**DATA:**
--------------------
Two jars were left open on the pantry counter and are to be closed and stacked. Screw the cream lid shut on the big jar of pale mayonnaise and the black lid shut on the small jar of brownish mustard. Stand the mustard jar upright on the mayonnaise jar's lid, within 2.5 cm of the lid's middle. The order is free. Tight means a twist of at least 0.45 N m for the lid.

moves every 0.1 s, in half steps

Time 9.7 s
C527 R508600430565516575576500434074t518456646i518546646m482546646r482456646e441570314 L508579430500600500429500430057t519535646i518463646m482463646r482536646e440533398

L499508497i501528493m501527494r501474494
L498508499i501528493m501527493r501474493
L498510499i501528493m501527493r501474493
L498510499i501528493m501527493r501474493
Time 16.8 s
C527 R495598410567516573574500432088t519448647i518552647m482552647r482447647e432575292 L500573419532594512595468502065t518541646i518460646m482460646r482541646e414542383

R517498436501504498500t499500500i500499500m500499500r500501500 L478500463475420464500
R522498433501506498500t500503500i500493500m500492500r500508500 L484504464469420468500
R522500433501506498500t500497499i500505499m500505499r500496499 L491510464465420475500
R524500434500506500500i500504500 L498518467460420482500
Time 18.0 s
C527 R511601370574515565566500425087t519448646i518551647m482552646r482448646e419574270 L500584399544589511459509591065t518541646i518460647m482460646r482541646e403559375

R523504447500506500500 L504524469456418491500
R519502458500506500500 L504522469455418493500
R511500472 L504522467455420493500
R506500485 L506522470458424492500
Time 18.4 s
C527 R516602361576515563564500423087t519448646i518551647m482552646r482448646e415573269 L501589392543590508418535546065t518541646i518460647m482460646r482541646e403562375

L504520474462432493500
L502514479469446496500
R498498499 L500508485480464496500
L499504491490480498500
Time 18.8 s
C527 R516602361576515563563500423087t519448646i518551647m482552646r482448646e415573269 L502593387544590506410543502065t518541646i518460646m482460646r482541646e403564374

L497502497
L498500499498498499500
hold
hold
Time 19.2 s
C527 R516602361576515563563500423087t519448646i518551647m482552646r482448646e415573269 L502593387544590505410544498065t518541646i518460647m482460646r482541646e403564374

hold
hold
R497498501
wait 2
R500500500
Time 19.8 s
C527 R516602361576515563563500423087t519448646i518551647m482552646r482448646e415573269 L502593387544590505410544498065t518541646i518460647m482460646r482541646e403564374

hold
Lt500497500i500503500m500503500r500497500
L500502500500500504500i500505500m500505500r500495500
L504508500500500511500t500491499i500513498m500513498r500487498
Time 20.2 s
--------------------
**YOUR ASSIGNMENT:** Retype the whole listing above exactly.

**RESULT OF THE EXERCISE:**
Two jars were left open on the pantry counter and are to be closed and stacked. Screw the cream lid shut on the big jar of pale mayonnaise and the black lid shut on the small jar of brownish mustard. Stand the mustard jar upright on the mayonnaise jar's lid, within 2.5 cm of the lid's middle. The order is free. Tight means a twist of at least 0.45 N m for the lid.

moves every 0.1 s, in half steps

Time 9.7 s
C527 R508600430565516575576500434074t518456646i518546646m482546646r482456646e441570314 L508579430500600500429500430057t519535646i518463646m482463646r482536646e440533398

L499508497i501528493m501527494r501474494
L498508499i501528493m501527493r501474493
L498510499i501528493m501527493r501474493
L498510499i501528493m501527493r501474493
Time 16.8 s
C527 R495598410567516573574500432088t519448647i518552647m482552647r482447647e432575292 L500573419532594512595468502065t518541646i518460646m482460646r482541646e414542383

R517498436501504498500t499500500i500499500m500499500r500501500 L478500463475420464500
R522498433501506498500t500503500i500493500m500492500r500508500 L484504464469420468500
R522500433501506498500t500497499i500505499m500505499r500496499 L491510464465420475500
R524500434500506500500i500504500 L498518467460420482500
Time 18.0 s
C527 R511601370574515565566500425087t519448646i518551647m482552646r482448646e419574270 L500584399544589511459509591065t518541646i518460647m482460646r482541646e403559375

R523504447500506500500 L504524469456418491500
R519502458500506500500 L504522469455418493500
R511500472 L504522467455420493500
R506500485 L506522470458424492500
Time 18.4 s
C527 R516602361576515563564500423087t519448646i518551647m482552646r482448646e415573269 L501589392543590508418535546065t518541646i518460647m482460646r482541646e403562375

L504520474462432493500
L502514479469446496500
R498498499 L500508485480464496500
L499504491490480498500
Time 18.8 s
C527 R516602361576515563563500423087t519448646i518551647m482552646r482448646e415573269 L502593387544590506410543502065t518541646i518460646m482460646r482541646e403564374

L497502497
L498500499498498499500
hold
hold
Time 19.2 s
C527 R516602361576515563563500423087t519448646i518551647m482552646r482448646e415573269 L502593387544590505410544498065t518541646i518460647m482460646r482541646e403564374

hold
hold
R497498501
wait 2
R500500500
Time 19.8 s
C527 R516602361576515563563500423087t519448646i518551647m482552646r482448646e415573269 L502593387544590505410544498065t518541646i518460647m482460646r482541646e403564374

hold
Lt500497500i500503500m500503500r500497500
L500502500500500504500i500505500m500505500r500495500
L504508500500500511500t500491499i500513498m500513498r500487498
Time 20.2 s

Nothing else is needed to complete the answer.